Families and friends sobbed with joy in each others' arms at airports from Wellington to Melbourne, from Auckland to Sydney. It seems everyone knows someone who is winging across to renewties after 12 months of forced estrangement.
We often evoke the shared blood spilled at Anzac Cove - the site of World War I landing of the Australasian troops on April 25, 1915 - as the origin of our shared destiny. But it fathoms much deeper as author and historian Nigel Robson found, with troops rubbing shoulders in conflicts stretching back 122 years to the South African War.

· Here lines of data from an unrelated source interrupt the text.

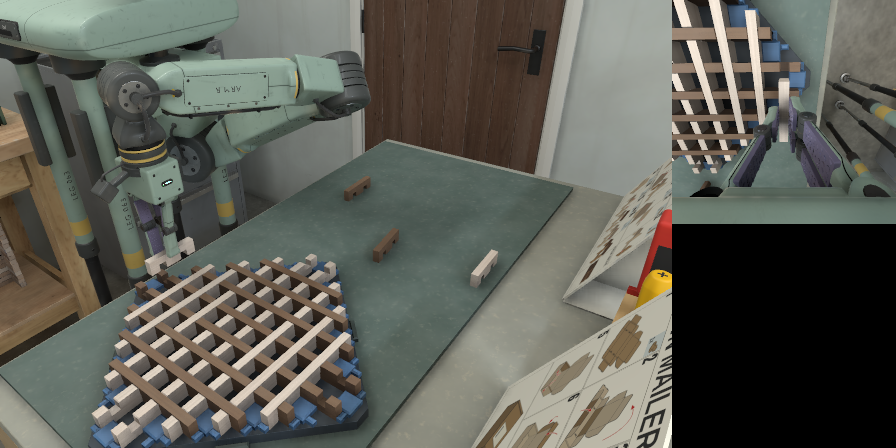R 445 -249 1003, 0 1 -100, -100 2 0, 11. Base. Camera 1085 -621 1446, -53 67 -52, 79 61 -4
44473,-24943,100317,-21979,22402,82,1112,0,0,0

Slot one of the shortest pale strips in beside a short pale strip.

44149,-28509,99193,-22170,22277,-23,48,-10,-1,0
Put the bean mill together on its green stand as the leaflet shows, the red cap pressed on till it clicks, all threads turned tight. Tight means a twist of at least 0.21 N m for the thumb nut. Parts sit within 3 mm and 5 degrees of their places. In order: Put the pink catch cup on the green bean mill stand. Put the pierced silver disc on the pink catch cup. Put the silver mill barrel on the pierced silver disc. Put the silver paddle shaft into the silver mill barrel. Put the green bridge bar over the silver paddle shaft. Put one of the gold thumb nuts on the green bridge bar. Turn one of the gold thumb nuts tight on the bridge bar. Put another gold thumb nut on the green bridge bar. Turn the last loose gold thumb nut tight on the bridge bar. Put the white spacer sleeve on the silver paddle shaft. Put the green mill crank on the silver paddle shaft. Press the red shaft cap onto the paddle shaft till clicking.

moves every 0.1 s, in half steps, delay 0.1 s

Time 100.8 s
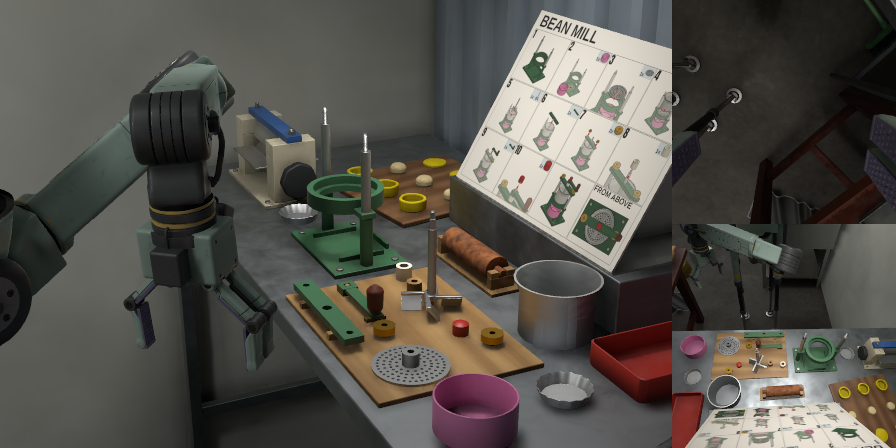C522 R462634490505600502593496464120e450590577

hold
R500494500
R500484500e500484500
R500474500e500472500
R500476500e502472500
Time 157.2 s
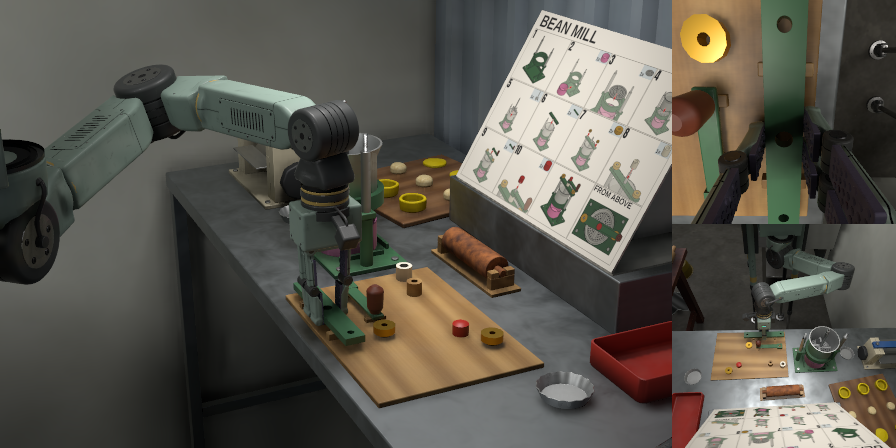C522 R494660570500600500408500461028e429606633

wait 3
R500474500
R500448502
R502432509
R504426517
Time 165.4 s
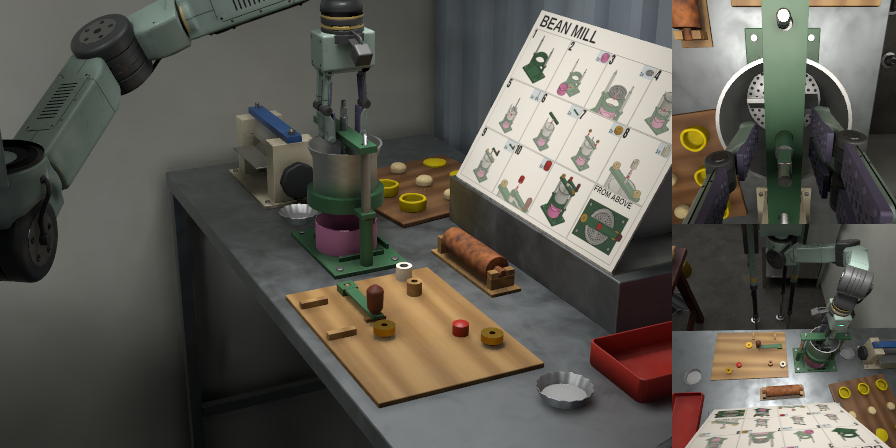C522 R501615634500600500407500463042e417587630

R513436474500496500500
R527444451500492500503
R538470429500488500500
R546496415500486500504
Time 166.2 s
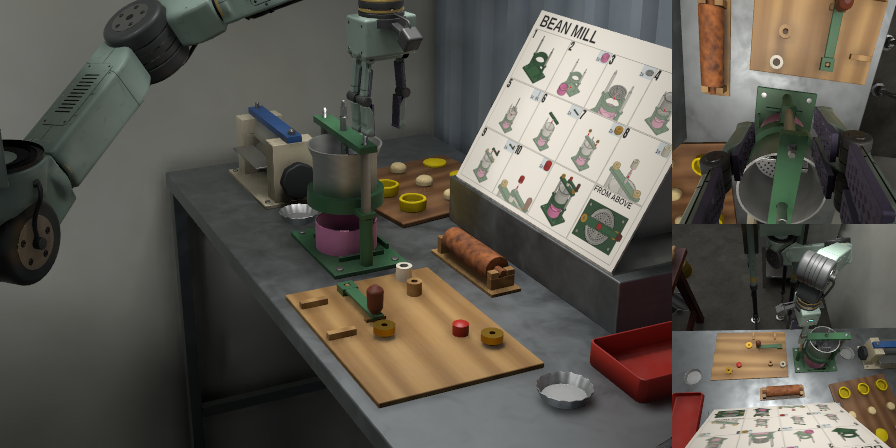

As with all relationships, there are rocky patches. Five Eyes is strained as our taniwha dances with a dragon while the kangaroo, eagle, beaver and lion look on in resentment; we continue to be vexed by the 501 deportees, hardened criminals who are not products of Aotearoa; our trade relationship has struggled, and we continue to bicker beyond goodheartedly about pavlova and Crowded House.
But at the end of the day, our journeys have often been shared as outlanders from a small corner of the world. We are stronger than the sum of the two when set against a common foe.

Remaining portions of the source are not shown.